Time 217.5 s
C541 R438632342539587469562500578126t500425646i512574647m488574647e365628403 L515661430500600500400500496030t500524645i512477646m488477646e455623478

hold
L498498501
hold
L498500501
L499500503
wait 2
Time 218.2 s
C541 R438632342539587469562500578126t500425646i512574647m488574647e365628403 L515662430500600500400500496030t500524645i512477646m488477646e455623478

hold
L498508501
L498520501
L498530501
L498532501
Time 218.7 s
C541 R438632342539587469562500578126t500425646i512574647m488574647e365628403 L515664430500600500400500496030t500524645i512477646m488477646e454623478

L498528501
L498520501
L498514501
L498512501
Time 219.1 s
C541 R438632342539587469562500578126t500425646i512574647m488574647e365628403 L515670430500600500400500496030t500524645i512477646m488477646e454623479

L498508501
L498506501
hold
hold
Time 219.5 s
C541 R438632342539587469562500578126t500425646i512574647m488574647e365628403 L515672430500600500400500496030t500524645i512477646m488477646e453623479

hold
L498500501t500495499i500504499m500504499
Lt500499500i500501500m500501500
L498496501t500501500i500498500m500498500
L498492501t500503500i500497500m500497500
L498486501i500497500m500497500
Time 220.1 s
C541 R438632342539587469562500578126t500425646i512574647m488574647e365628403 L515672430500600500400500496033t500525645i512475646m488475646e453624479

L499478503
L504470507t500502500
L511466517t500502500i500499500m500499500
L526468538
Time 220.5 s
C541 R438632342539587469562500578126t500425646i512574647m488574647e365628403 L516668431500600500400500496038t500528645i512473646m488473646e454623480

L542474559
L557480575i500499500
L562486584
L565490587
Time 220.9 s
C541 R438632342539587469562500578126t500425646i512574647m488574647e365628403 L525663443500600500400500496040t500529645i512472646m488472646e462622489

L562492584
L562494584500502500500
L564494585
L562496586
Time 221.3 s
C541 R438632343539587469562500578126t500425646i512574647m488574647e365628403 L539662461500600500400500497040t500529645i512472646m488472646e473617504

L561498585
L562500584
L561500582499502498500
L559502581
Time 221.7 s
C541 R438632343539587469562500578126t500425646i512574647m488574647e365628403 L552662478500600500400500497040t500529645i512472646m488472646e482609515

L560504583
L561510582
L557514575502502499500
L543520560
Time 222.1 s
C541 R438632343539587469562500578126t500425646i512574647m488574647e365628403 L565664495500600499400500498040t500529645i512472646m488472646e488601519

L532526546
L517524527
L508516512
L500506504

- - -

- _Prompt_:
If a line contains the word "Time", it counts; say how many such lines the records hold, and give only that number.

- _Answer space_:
11